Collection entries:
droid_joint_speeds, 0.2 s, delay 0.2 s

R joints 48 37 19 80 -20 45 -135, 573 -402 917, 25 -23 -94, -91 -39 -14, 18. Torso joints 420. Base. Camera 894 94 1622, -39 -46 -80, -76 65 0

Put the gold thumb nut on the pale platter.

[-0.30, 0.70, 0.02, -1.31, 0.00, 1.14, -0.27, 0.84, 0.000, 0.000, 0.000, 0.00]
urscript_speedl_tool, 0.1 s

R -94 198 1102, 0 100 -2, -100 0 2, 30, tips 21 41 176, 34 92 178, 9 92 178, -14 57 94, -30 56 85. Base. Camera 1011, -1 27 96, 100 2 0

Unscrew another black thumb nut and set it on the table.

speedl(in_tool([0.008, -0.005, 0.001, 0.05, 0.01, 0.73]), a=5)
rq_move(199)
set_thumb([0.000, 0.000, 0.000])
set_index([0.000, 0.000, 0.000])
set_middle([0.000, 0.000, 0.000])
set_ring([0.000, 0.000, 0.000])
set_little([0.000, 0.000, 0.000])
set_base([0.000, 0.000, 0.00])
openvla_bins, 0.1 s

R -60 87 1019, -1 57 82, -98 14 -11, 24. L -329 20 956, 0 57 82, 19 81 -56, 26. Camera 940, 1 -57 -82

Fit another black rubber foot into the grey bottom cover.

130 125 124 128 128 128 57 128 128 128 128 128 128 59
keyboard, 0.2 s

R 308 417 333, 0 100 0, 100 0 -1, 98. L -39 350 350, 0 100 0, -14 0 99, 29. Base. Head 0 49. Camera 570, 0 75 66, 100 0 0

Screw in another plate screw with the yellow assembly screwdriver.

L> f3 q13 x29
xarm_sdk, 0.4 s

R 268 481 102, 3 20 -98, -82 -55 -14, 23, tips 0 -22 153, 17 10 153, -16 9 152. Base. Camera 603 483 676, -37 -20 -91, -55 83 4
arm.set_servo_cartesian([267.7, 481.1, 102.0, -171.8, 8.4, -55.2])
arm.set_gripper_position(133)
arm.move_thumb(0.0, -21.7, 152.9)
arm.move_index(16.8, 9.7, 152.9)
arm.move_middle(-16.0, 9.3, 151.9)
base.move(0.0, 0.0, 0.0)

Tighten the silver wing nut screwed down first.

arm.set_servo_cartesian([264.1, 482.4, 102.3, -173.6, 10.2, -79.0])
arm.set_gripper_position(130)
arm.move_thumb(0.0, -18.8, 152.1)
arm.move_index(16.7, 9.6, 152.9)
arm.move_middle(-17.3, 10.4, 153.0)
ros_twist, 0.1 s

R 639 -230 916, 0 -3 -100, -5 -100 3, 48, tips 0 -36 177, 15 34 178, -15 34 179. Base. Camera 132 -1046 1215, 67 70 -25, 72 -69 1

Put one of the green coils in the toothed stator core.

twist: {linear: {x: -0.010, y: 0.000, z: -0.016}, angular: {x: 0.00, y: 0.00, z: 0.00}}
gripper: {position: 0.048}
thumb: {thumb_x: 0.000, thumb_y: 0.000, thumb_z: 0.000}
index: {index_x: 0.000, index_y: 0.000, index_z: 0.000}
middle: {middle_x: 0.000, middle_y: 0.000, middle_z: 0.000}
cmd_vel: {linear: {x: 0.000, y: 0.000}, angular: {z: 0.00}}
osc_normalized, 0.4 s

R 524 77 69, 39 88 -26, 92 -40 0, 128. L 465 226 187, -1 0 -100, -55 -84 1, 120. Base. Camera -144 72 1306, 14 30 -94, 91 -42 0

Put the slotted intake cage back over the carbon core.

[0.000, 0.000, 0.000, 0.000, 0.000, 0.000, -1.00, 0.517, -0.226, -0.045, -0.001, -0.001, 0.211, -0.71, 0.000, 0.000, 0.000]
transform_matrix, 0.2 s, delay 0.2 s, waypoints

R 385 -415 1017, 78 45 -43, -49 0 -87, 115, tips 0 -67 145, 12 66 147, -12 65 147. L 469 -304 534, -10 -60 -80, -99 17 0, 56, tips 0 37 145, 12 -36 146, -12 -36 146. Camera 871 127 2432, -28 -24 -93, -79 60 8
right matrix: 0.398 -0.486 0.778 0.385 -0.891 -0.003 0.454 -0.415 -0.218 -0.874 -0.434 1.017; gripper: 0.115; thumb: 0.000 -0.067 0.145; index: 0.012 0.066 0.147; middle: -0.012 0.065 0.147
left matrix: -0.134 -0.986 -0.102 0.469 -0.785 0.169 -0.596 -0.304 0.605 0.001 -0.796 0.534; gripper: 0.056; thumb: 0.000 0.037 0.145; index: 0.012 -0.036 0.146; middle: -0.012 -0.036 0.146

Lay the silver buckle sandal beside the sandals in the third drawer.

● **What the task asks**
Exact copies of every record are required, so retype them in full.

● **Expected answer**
droid_joint_speeds, 0.2 s, delay 0.2 s

R joints 48 37 19 80 -20 45 -135, 573 -402 917, 25 -23 -94, -91 -39 -14, 18. Torso joints 420. Base. Camera 894 94 1622, -39 -46 -80, -76 65 0

Put the gold thumb nut on the pale platter.

[-0.30, 0.70, 0.02, -1.31, 0.00, 1.14, -0.27, 0.84, 0.000, 0.000, 0.000, 0.00]
urscript_speedl_tool, 0.1 s

R -94 198 1102, 0 100 -2, -100 0 2, 30, tips 21 41 176, 34 92 178, 9 92 178, -14 57 94, -30 56 85. Base. Camera 1011, -1 27 96, 100 2 0

Unscrew another black thumb nut and set it on the table.

speedl(in_tool([0.008, -0.005, 0.001, 0.05, 0.01, 0.73]), a=5)
rq_move(199)
set_thumb([0.000, 0.000, 0.000])
set_index([0.000, 0.000, 0.000])
set_middle([0.000, 0.000, 0.000])
set_ring([0.000, 0.000, 0.000])
set_little([0.000, 0.000, 0.000])
set_base([0.000, 0.000, 0.00])
openvla_bins, 0.1 s

R -60 87 1019, -1 57 82, -98 14 -11, 24. L -329 20 956, 0 57 82, 19 81 -56, 26. Camera 940, 1 -57 -82

Fit another black rubber foot into the grey bottom cover.

130 125 124 128 128 128 57 128 128 128 128 128 128 59
keyboard, 0.2 s

R 308 417 333, 0 100 0, 100 0 -1, 98. L -39 350 350, 0 100 0, -14 0 99, 29. Base. Head 0 49. Camera 570, 0 75 66, 100 0 0

Screw in another plate screw with the yellow assembly screwdriver.

L> f3 q13 x29
xarm_sdk, 0.4 s

R 268 481 102, 3 20 -98, -82 -55 -14, 23, tips 0 -22 153, 17 10 153, -16 9 152. Base. Camera 603 483 676, -37 -20 -91, -55 83 4
arm.set_servo_cartesian([267.7, 481.1, 102.0, -171.8, 8.4, -55.2])
arm.set_gripper_position(133)
arm.move_thumb(0.0, -21.7, 152.9)
arm.move_index(16.8, 9.7, 152.9)
arm.move_middle(-16.0, 9.3, 151.9)
base.move(0.0, 0.0, 0.0)

Tighten the silver wing nut screwed down first.

arm.set_servo_cartesian([264.1, 482.4, 102.3, -173.6, 10.2, -79.0])
arm.set_gripper_position(130)
arm.move_thumb(0.0, -18.8, 152.1)
arm.move_index(16.7, 9.6, 152.9)
arm.move_middle(-17.3, 10.4, 153.0)
ros_twist, 0.1 s

R 639 -230 916, 0 -3 -100, -5 -100 3, 48, tips 0 -36 177, 15 34 178, -15 34 179. Base. Camera 132 -1046 1215, 67 70 -25, 72 -69 1

Put one of the green coils in the toothed stator core.

twist: {linear: {x: -0.010, y: 0.000, z: -0.016}, angular: {x: 0.00, y: 0.00, z: 0.00}}
gripper: {position: 0.048}
thumb: {thumb_x: 0.000, thumb_y: 0.000, thumb_z: 0.000}
index: {index_x: 0.000, index_y: 0.000, index_z: 0.000}
middle: {middle_x: 0.000, middle_y: 0.000, middle_z: 0.000}
cmd_vel: {linear: {x: 0.000, y: 0.000}, angular: {z: 0.00}}
osc_normalized, 0.4 s

R 524 77 69, 39 88 -26, 92 -40 0, 128. L 465 226 187, -1 0 -100, -55 -84 1, 120. Base. Camera -144 72 1306, 14 30 -94, 91 -42 0

Put the slotted intake cage back over the carbon core.

[0.000, 0.000, 0.000, 0.000, 0.000, 0.000, -1.00, 0.517, -0.226, -0.045, -0.001, -0.001, 0.211, -0.71, 0.000, 0.000, 0.000]
transform_matrix, 0.2 s, delay 0.2 s, waypoints

R 385 -415 1017, 78 45 -43, -49 0 -87, 115, tips 0 -67 145, 12 66 147, -12 65 147. L 469 -304 534, -10 -60 -80, -99 17 0, 56, tips 0 37 145, 12 -36 146, -12 -36 146. Camera 871 127 2432, -28 -24 -93, -79 60 8
right matrix: 0.398 -0.486 0.778 0.385 -0.891 -0.003 0.454 -0.415 -0.218 -0.874 -0.434 1.017; gripper: 0.115; thumb: 0.000 -0.067 0.145; index: 0.012 0.066 0.147; middle: -0.012 0.065 0.147
left matrix: -0.134 -0.986 -0.102 0.469 -0.785 0.169 -0.596 -0.304 0.605 0.001 -0.796 0.534; gripper: 0.056; thumb: 0.000 0.037 0.145; index: 0.012 -0.036 0.146; middle: -0.012 -0.036 0.146

Lay the silver buckle sandal beside the sandals in the third drawer.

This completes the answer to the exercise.